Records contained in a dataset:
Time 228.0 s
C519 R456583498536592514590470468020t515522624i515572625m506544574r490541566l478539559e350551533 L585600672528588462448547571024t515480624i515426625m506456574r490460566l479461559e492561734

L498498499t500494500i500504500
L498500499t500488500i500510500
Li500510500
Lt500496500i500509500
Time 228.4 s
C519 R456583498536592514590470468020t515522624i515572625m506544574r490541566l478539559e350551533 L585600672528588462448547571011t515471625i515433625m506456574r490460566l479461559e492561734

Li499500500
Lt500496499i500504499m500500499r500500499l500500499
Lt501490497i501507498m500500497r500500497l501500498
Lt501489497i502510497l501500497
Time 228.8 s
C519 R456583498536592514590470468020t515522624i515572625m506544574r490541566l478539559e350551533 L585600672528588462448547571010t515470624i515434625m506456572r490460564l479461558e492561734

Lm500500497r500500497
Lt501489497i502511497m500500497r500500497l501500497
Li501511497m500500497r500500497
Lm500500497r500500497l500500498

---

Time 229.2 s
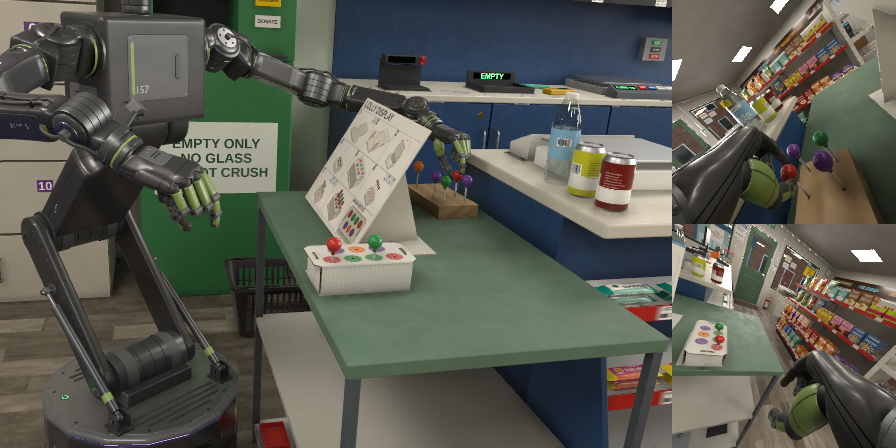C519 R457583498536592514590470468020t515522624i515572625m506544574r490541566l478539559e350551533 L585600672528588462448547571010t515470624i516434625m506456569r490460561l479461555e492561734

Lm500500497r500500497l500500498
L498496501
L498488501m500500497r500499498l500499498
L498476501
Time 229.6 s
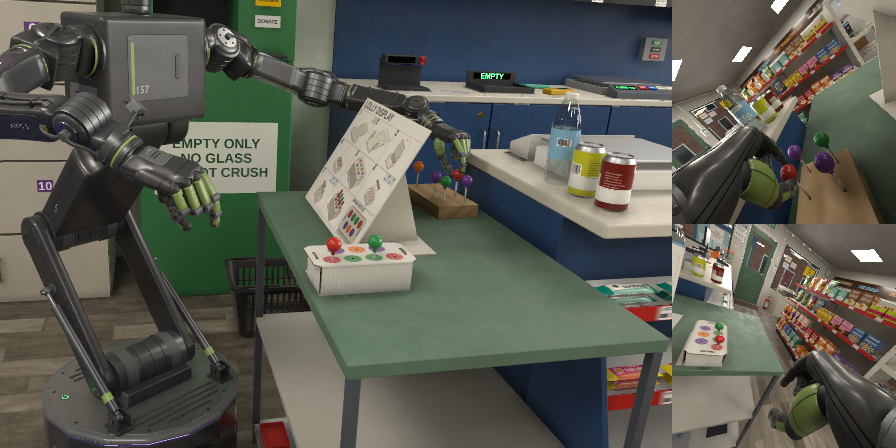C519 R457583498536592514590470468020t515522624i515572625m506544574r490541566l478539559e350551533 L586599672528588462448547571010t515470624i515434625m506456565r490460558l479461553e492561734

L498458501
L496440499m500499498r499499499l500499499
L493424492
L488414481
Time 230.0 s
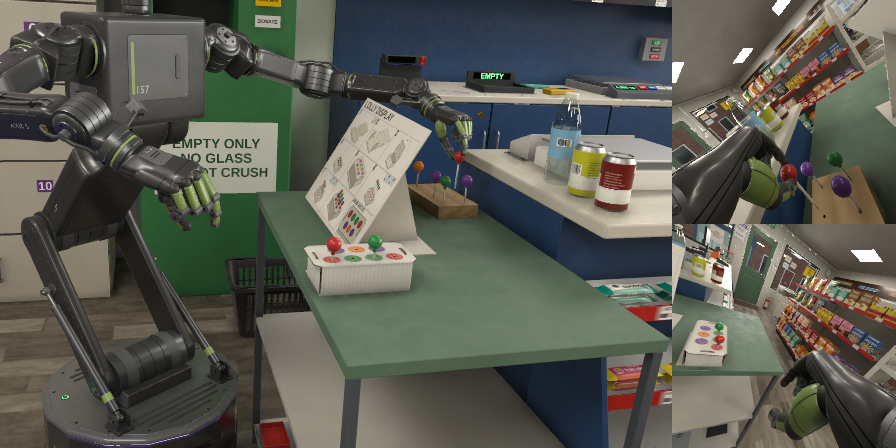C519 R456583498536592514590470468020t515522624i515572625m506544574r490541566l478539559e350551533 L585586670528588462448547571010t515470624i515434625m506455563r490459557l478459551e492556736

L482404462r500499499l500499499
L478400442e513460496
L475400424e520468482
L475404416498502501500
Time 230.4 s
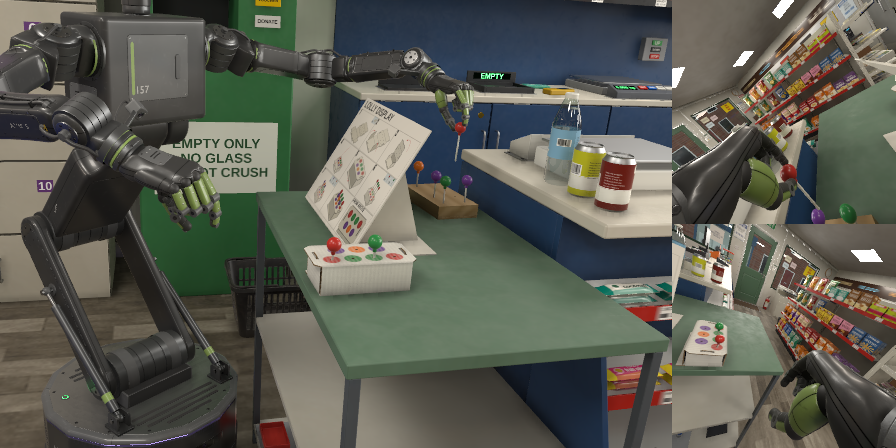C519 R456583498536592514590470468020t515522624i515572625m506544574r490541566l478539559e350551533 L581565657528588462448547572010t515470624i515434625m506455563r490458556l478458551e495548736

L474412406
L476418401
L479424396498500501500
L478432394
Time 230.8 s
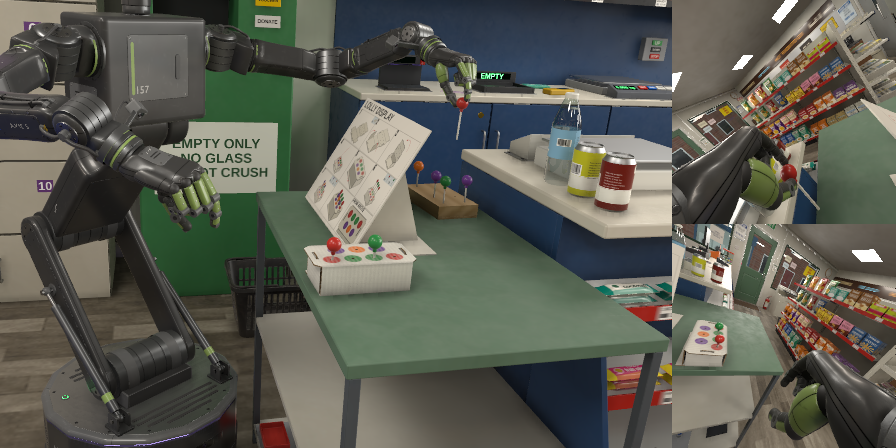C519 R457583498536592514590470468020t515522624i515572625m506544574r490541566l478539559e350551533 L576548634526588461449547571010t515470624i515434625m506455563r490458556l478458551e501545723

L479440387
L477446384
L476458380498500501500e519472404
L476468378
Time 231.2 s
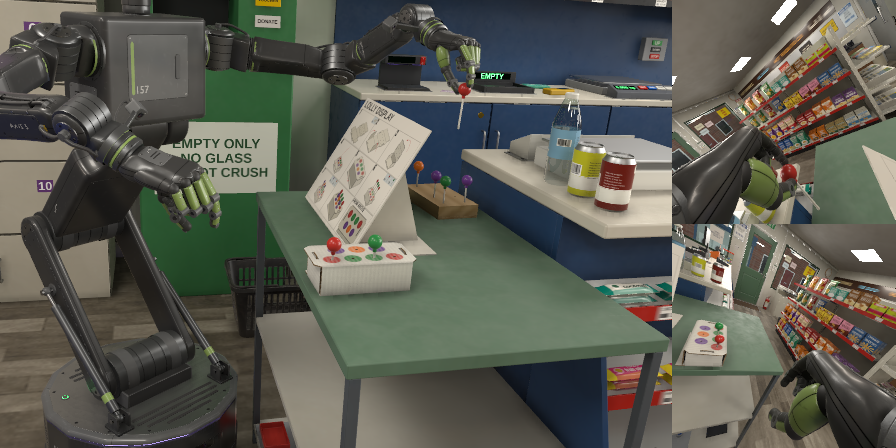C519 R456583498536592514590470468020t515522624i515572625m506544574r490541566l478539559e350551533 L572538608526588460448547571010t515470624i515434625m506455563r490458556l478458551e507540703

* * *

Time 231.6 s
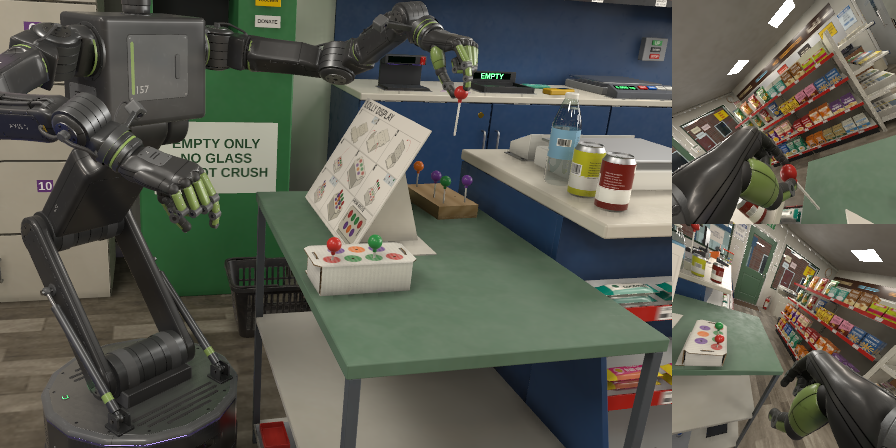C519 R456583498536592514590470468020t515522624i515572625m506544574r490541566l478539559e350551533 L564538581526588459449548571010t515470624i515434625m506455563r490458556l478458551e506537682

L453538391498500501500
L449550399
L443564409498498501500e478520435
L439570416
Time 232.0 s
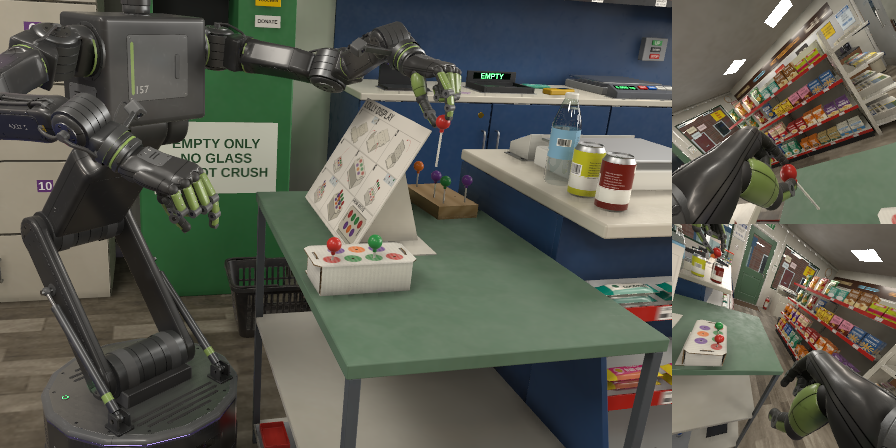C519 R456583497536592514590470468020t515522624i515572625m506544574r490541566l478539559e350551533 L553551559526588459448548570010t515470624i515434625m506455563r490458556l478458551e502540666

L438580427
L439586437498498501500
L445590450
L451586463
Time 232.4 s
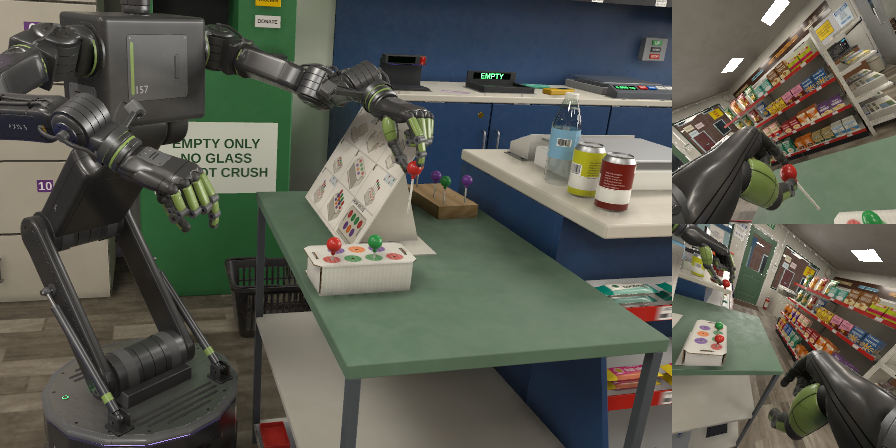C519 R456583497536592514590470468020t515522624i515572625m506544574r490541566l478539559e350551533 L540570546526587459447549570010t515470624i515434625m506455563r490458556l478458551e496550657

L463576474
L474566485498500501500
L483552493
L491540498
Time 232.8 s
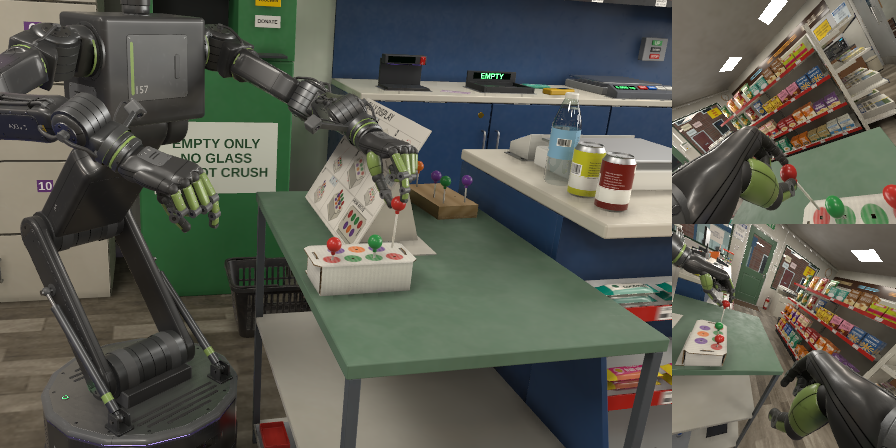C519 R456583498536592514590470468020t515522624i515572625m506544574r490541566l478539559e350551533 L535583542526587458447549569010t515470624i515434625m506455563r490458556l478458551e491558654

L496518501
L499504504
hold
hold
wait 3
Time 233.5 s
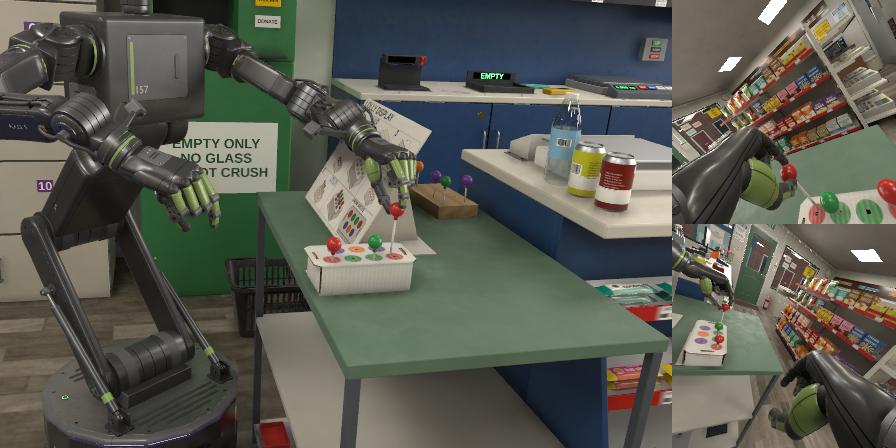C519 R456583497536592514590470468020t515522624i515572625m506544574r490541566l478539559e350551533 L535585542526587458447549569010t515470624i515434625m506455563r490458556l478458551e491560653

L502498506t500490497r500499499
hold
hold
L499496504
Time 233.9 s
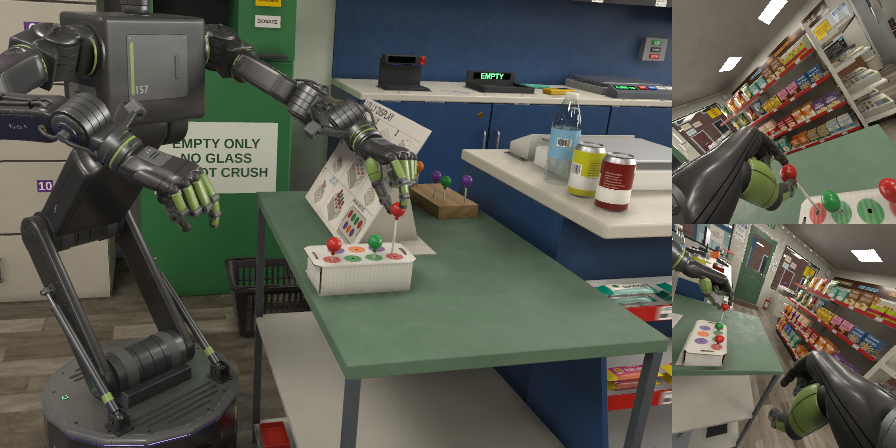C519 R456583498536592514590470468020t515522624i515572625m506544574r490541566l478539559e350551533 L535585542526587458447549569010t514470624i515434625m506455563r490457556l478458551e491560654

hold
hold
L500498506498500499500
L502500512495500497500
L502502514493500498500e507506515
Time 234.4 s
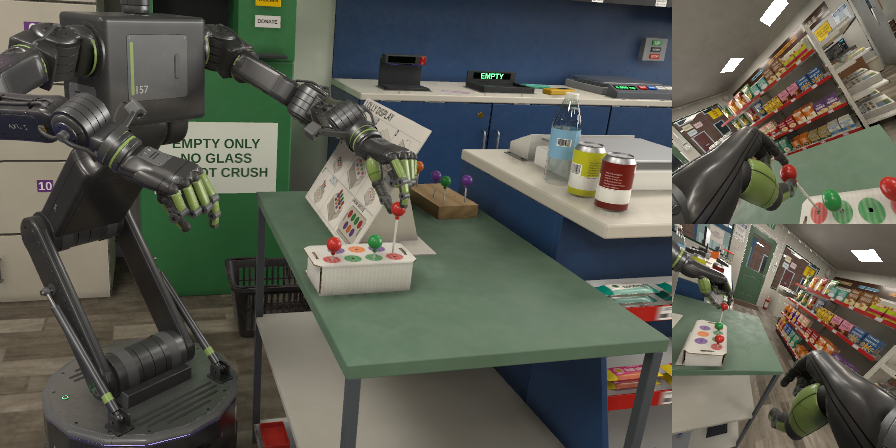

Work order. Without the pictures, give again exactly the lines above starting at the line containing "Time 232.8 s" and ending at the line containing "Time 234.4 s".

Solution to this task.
Time 232.8 s
C519 R456583498536592514590470468020t515522624i515572625m506544574r490541566l478539559e350551533 L535583542526587458447549569010t515470624i515434625m506455563r490458556l478458551e491558654

L496518501
L499504504
hold
hold
wait 3
Time 233.5 s
C519 R456583497536592514590470468020t515522624i515572625m506544574r490541566l478539559e350551533 L535585542526587458447549569010t515470624i515434625m506455563r490458556l478458551e491560653

L502498506t500490497r500499499
hold
hold
L499496504
Time 233.9 s
C519 R456583498536592514590470468020t515522624i515572625m506544574r490541566l478539559e350551533 L535585542526587458447549569010t514470624i515434625m506455563r490457556l478458551e491560654

hold
hold
L500498506498500499500
L502500512495500497500
L502502514493500498500e507506515
Time 234.4 s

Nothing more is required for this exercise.